Bürgerkrieg wegen nichts?

Leipzig im Belagerungszustand. Tausende Polizisten paßten heute auf, daß sich etwa 40.000 Demonstranten nicht an die Gurgel gehen. Im Wesentlichen ist das gelungen. Abgesehen von ein paar Brandanschlägen, einem demolierten Bahnhof, Prügelorgien und Flaschenwürfen der Antifanten. Dank an die bewaffneten Organe!

Inhaltlich gibt es zwischen LEGIDA und den Gegendemonstranten kaum einen Unterschied. Der LEGIDA-Redner Jürgen Elsässer rief alle Ausländer auf, bei LEGIDA mitzumarschieren und lobte sie für ihre Leistungen. Ähnliches wird man auch hinter der dreifachen Polizeikette gedacht haben. Es sind feine Nuancen, die den Unterschied machen. LEGIDa will, daß die Ausländer mal angesehen werden, bevor sie reinkommen, die Antifa will das nicht. Oder nach Charlie doch? Die Elsässer-Rede war ziemlich links. Sind die Antifanten doch auch!

Leipzig ist nicht so „gemiedlich“ wie Dresden. Dresden ist eine Beamtenstadt mit einem Facharbeiteradel, vielen Ingenieuren und Freiberuflern. Die Technische Uni spuckt nicht so viele Gewalttäter aus. Das spiegelt sich in den Teilnehmern der Demos in Dresden. Alles ist ein bißchen Kindergeburtstag. Man kann vor und nach der Kundgebung ganz normal durch die Stadt zum Auto gehen und wünscht sich gegenseitig eine gute Nacht.
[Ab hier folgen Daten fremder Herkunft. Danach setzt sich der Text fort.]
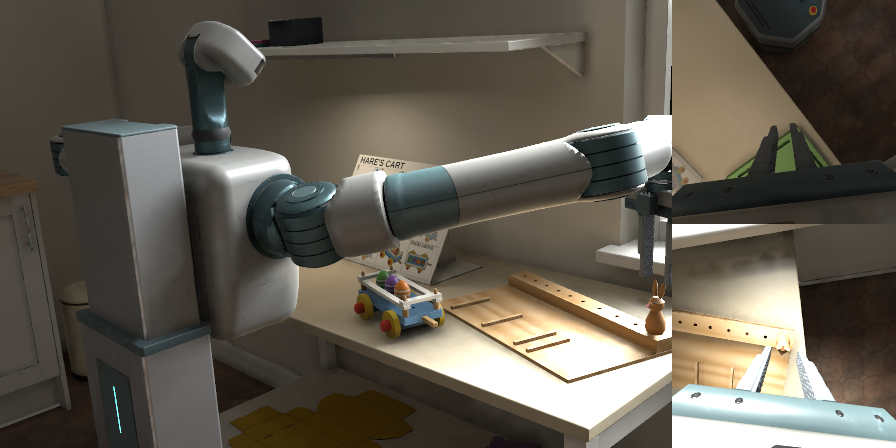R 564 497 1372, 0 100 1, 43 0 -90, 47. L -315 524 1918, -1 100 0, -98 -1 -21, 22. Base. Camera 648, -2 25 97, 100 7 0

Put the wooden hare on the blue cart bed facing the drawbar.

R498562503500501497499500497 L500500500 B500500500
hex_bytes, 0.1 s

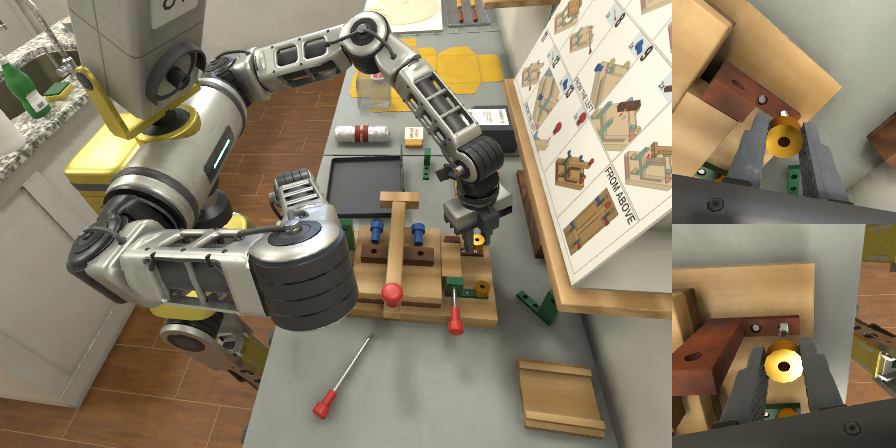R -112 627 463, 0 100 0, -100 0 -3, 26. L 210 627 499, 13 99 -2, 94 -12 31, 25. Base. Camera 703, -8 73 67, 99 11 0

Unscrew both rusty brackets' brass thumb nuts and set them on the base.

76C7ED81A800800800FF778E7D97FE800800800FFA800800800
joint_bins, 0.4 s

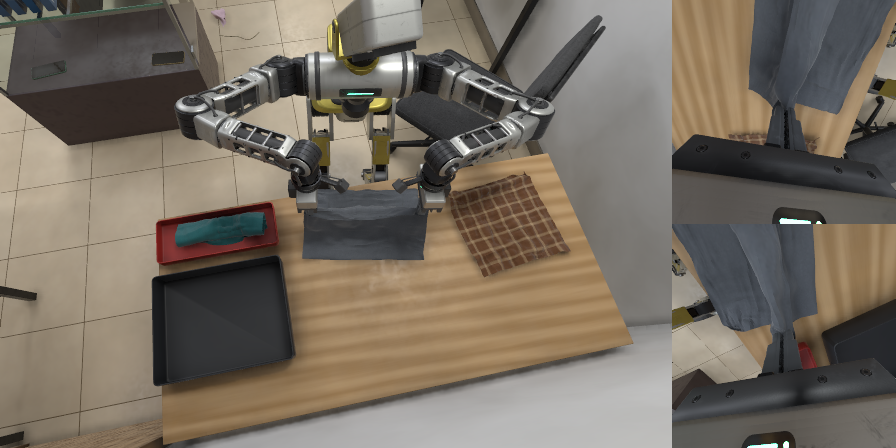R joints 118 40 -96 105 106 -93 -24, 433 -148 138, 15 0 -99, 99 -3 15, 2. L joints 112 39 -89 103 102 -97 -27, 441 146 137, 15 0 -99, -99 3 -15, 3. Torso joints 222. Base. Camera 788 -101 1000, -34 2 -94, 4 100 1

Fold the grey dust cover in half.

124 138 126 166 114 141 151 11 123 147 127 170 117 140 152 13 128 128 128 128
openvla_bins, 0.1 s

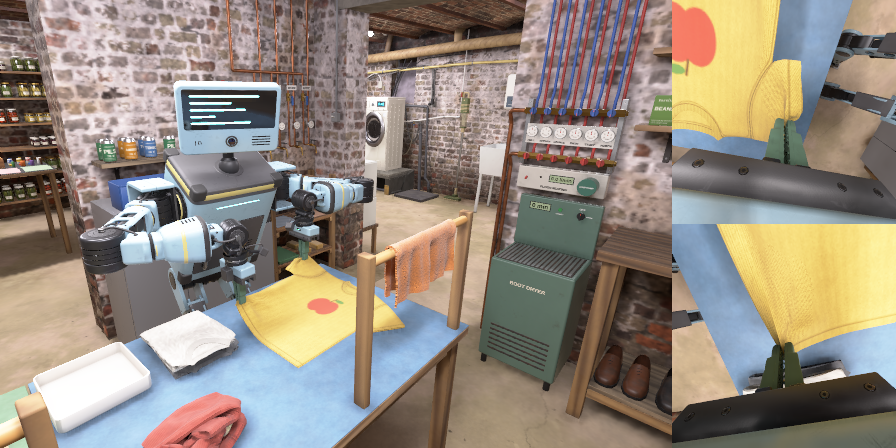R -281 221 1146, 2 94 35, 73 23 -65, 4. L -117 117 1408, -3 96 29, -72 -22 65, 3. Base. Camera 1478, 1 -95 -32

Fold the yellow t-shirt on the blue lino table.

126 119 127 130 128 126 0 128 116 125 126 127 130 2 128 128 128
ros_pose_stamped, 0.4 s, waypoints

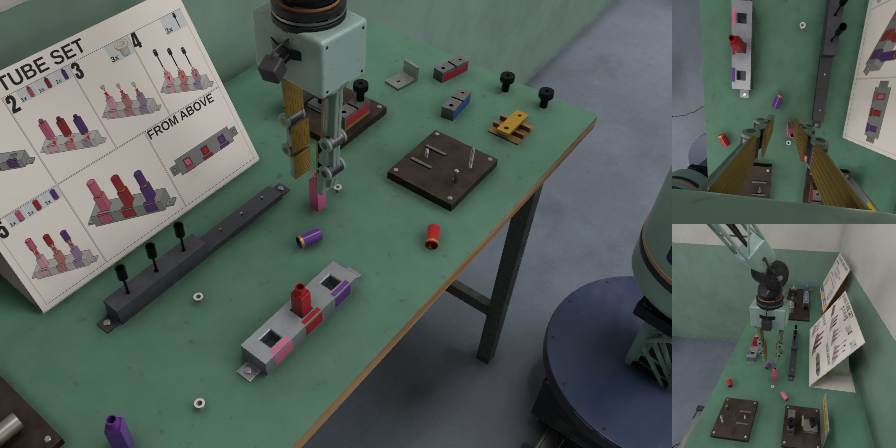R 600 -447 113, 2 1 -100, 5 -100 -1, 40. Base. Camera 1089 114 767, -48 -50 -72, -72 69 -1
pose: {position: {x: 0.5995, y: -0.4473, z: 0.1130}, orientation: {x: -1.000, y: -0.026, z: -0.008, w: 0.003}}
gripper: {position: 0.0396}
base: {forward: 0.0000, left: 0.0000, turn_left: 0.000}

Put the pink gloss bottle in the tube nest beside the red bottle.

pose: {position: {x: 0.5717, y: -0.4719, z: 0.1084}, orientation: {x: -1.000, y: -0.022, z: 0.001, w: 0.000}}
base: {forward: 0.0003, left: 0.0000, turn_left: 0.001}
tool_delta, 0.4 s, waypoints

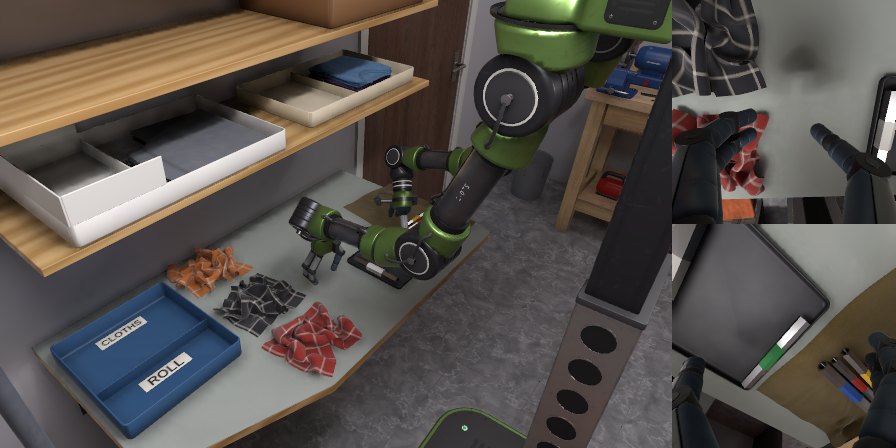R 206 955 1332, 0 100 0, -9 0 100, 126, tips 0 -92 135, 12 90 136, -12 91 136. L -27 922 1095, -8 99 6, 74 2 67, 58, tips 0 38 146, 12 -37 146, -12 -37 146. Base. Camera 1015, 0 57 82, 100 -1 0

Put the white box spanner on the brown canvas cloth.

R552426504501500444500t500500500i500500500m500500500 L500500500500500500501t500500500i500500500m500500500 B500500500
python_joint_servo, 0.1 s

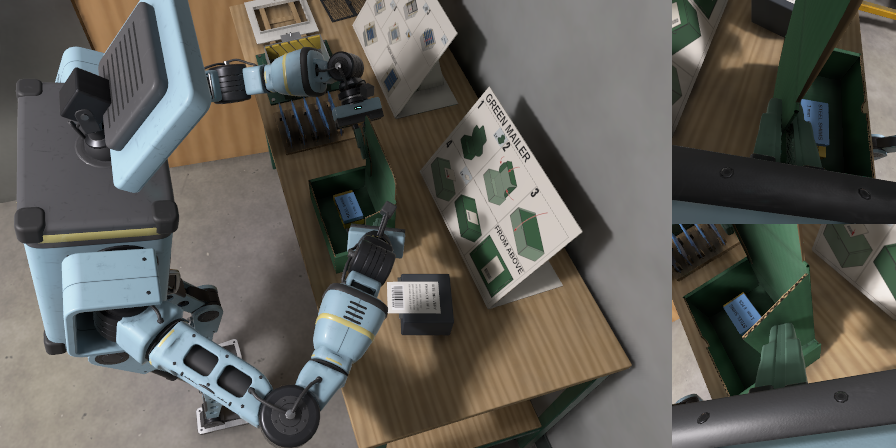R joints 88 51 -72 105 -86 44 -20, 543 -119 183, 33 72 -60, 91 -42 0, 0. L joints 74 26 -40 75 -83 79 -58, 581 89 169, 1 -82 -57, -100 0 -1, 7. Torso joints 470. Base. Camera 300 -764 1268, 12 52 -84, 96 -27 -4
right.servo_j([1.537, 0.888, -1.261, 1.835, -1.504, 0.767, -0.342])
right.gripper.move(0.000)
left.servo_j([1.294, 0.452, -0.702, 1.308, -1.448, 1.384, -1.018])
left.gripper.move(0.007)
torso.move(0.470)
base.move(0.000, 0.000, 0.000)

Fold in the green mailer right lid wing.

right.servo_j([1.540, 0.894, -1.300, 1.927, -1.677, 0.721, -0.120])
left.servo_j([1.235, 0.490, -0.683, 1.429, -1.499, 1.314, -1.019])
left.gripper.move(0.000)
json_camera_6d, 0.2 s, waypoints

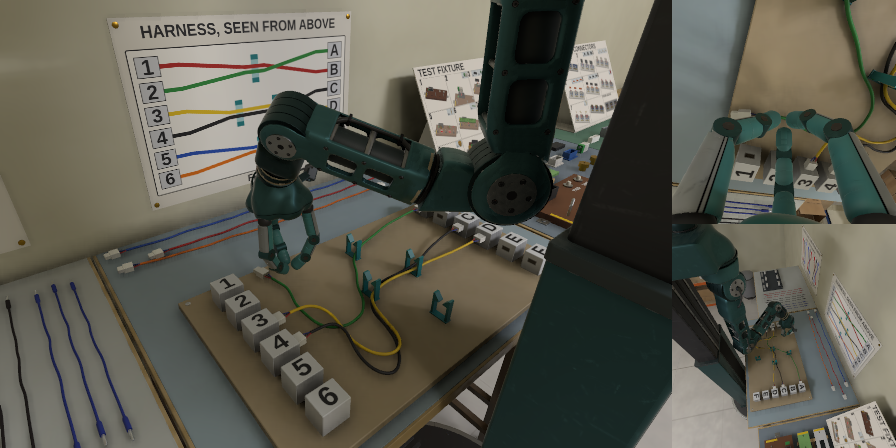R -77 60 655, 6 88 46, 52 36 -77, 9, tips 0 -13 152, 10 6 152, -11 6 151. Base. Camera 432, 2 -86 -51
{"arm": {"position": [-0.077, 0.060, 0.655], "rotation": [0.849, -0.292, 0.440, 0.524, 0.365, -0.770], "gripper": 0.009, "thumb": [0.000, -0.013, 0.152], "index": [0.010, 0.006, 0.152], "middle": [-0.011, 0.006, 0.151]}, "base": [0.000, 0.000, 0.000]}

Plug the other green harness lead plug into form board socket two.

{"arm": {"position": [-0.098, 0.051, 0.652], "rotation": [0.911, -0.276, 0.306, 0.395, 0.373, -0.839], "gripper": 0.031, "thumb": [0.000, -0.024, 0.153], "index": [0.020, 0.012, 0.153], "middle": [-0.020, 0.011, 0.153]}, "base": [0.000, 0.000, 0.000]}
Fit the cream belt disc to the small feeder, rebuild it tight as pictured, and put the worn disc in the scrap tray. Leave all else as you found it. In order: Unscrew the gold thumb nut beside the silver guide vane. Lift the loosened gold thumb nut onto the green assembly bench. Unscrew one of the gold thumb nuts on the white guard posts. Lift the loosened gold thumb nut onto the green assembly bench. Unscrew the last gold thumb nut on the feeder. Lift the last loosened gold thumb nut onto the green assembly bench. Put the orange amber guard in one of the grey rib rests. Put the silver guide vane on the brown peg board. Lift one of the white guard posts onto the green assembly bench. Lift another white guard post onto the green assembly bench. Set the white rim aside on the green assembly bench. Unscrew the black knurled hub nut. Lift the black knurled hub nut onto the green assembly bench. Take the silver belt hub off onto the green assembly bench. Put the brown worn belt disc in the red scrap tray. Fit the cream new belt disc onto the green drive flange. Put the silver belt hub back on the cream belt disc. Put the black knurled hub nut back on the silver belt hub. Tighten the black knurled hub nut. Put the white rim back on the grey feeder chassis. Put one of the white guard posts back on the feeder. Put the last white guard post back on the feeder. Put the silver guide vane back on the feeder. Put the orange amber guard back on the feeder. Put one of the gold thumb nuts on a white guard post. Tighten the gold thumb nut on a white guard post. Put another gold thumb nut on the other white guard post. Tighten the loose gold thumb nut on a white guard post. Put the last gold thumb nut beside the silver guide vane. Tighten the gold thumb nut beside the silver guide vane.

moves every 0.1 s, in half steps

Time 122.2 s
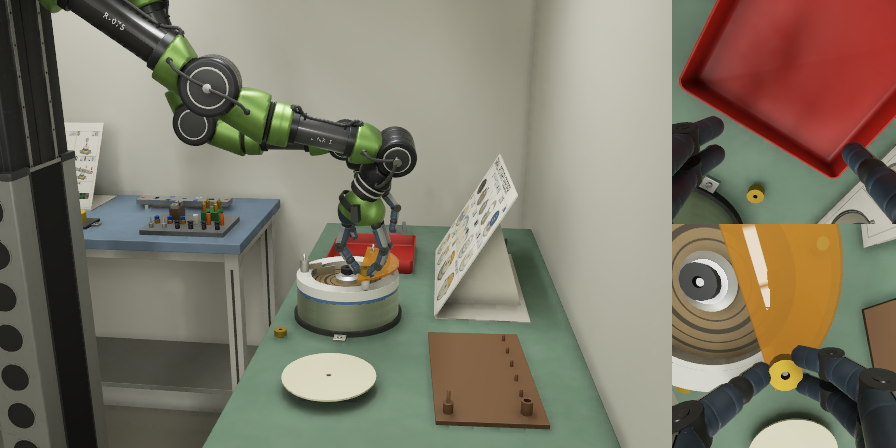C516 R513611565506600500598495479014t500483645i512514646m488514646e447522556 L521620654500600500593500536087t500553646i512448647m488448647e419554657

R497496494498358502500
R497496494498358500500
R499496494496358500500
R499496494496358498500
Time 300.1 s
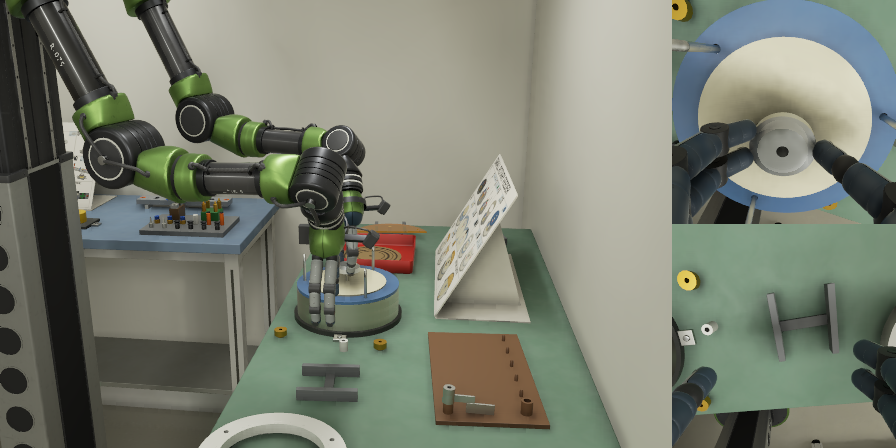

Leipzig hat das Copyright Foto Wolfgang Prabel
Leipzig hat das Copyright Foto Wolfgang Prabel

Leipzig dagegen hat geisteswissenschaftliche Fakultäten. Und die LEGIDA wird mehr von der Baustelle beschickt. In Dresden sind die Demonstranten etwas älter und wohlhabender als der Durchschnitt, in Leipzig sind sie jünger und deshalb wirtschaftlich eher im Aufbau. Alles ist viel krasser und zugespitzter in der Pleißestadt. Da stehen sich hinter den Polizeiketten das verbliebende Proletariat und Studenten bzw. Gymnasiasten gegenüber.  Da läuft Klassenkampf mit kulturellem Hintergrund. Oder Kulturkampf mit Klassenhintergrund. Studentenverbindungen waren schon vor hundert Jahren elitär und Arbeiter klebten auch damals schon stärker an der deutschen Sprache und Kultur.

Die Ausländer sind in diesem Kulturkampf inzwischen Nebensache und Vehikel. Sie sind sowohl bei der LEGIDA wie auch bei den Gegendemos spärlich vertreten. Die Islamkritiker schauen beim Spaziergang an den Häuserfronten hoch, wo Autonome und Studenten in den Fenstern hocken. Die LEGIDAS rufen: „Nazis raus!“ oder „Geht lieber mal arbeiten!“.  Die Antifa hat leistungsstarke Musikanlagen, spielt „Freude schöner Götterfunken“ und hält dagegen: „Nazis raus!“ Auf Plakaten der Antifa werden die Spaziergänger in der Regel als blöde abgetan.

Beide Gruppen sind gewöhnlich unter Gleichgesinnten und überschreiten nur gelegentlich die Grenze in die jeweils andere Kultur. Kulturell befinden wir uns im Bürgerkrieg, seitdem sich die Schaffenden nicht mehr alles bieten lassen und Teilhabe einfordern. Medial und politisch. Der gewerblich-technische Bereich ist in der L-Presse, im L-Funk und in den L-Parlamenten seit mittlerweile zwei Jahrzehnten abgemeldet.  Der Kulturbetrieb und der politische Überbau im Marxschen Sinne ist im Gegensatz medial und politisch stark übergewichtet.

Deutschland muß Demokratie wieder lernen. Daß die Anderen auch zu Deutschland gehören und sich mal melden dürfen. Das wird für die Eliten arg gewöhnungsbedürftig, weil sie bisher alles diskussionslos diktieren konnten bis zur Anrede „Frau Professorin“ an der Leipziger Uni. Die Unterdrückten müssen die politische Sprache erst wieder erlernen. Nein, sie dürfen keine politisch korrekten Floskeln nachbeten, sondern sie müssen knallharte Forderungen an das System stellen.

Auf den ersten Blick wird in Deutschland Bürgerkrieg wegen fast nichts geführt. Auf den zweiten Blick sieht jeder hinter den Polizeikordons sein Gegenbild und seinen Feind. Wir bräuchten eine Bundeskanzlerin, die in dieser Situation nicht Partei ergreift, sondern moderiert. Dasselbe gilt für ihren Justiz-Heiko.